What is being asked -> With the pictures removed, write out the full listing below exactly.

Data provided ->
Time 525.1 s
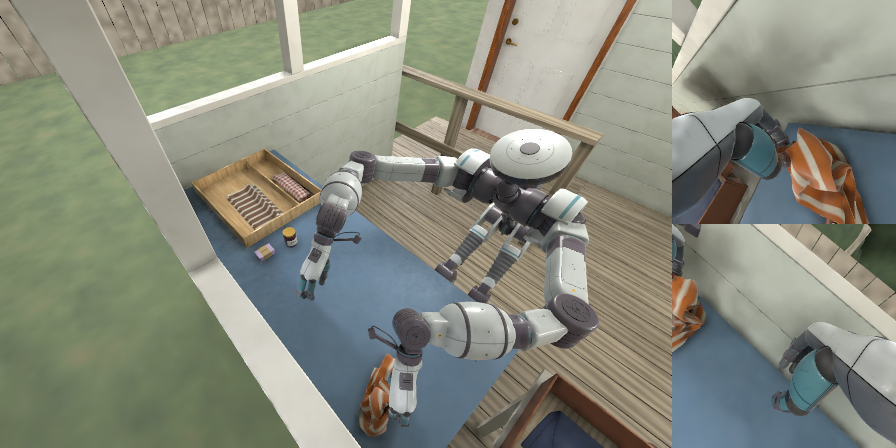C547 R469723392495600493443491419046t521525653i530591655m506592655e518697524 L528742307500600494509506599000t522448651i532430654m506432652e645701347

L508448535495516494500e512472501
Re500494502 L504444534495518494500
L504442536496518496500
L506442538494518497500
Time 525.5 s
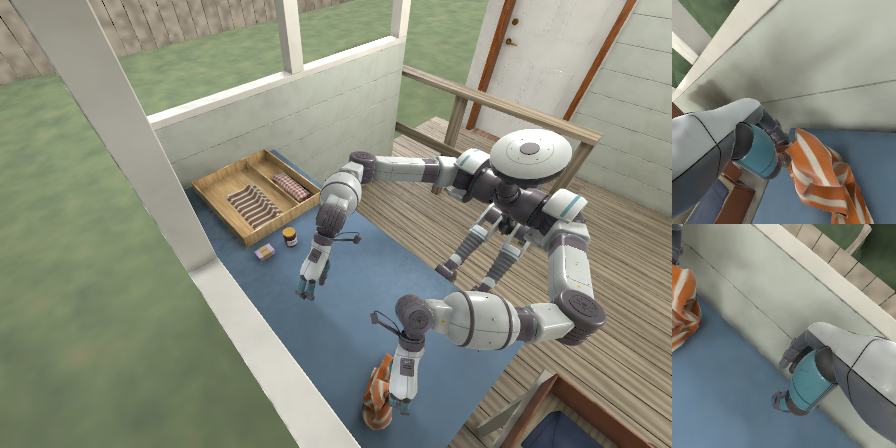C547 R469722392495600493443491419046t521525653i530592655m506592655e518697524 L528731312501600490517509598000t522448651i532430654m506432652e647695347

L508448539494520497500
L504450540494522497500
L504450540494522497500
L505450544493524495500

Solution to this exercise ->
Time 525.1 s
C547 R469723392495600493443491419046t521525653i530591655m506592655e518697524 L528742307500600494509506599000t522448651i532430654m506432652e645701347

L508448535495516494500e512472501
Re500494502 L504444534495518494500
L504442536496518496500
L506442538494518497500
Time 525.5 s
C547 R469722392495600493443491419046t521525653i530592655m506592655e518697524 L528731312501600490517509598000t522448651i532430654m506432652e647695347

L508448539494520497500
L504450540494522497500
L504450540494522497500
L505450544493524495500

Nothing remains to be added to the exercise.